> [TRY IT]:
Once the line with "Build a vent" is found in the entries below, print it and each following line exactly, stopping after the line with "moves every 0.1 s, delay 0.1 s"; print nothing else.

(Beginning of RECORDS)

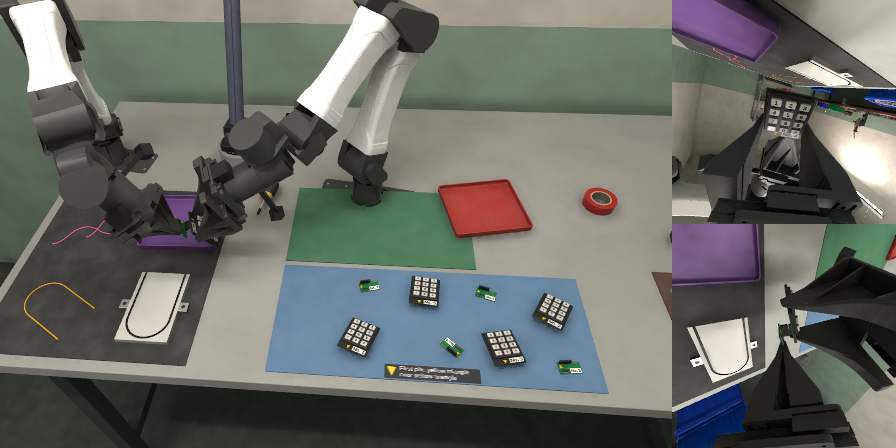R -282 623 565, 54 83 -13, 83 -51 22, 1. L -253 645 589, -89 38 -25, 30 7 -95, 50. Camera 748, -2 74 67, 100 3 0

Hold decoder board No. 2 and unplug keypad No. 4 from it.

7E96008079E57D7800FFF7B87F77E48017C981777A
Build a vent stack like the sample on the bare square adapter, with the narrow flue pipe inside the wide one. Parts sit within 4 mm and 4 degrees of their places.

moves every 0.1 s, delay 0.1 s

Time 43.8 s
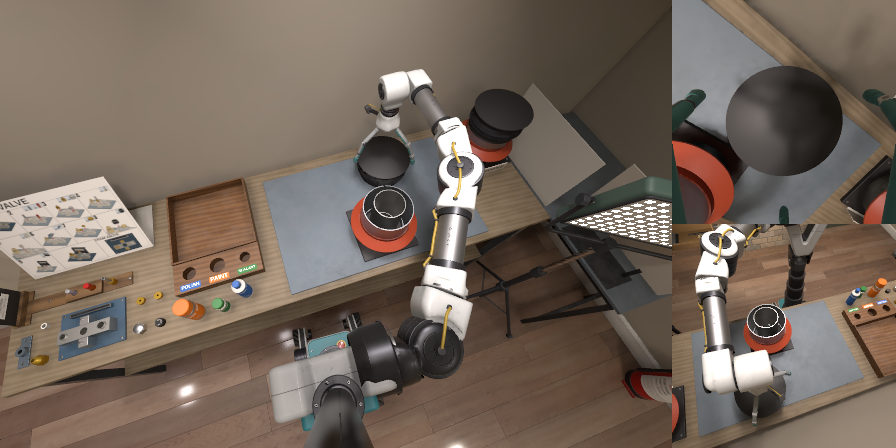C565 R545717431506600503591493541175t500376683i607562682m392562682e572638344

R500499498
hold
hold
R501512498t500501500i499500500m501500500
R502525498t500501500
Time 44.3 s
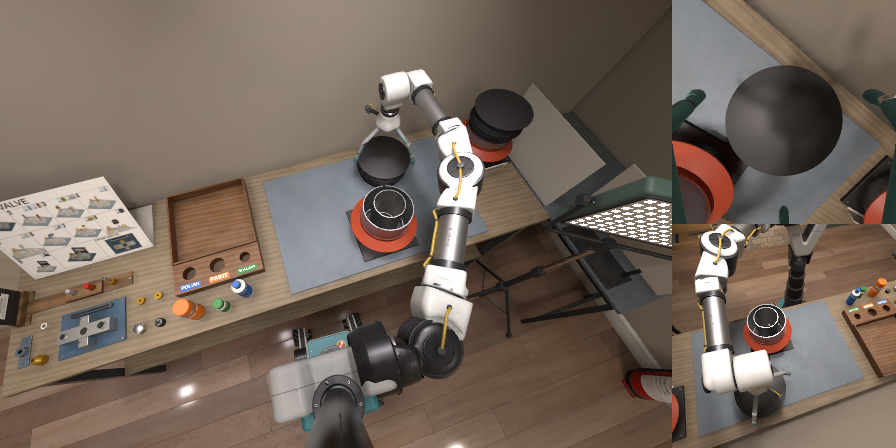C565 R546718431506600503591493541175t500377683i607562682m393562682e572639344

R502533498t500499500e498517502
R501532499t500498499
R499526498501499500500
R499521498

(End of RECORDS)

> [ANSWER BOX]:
Build a vent stack like the sample on the bare square adapter, with the narrow flue pipe inside the wide one. Parts sit within 4 mm and 4 degrees of their places.

moves every 0.1 s, delay 0.1 s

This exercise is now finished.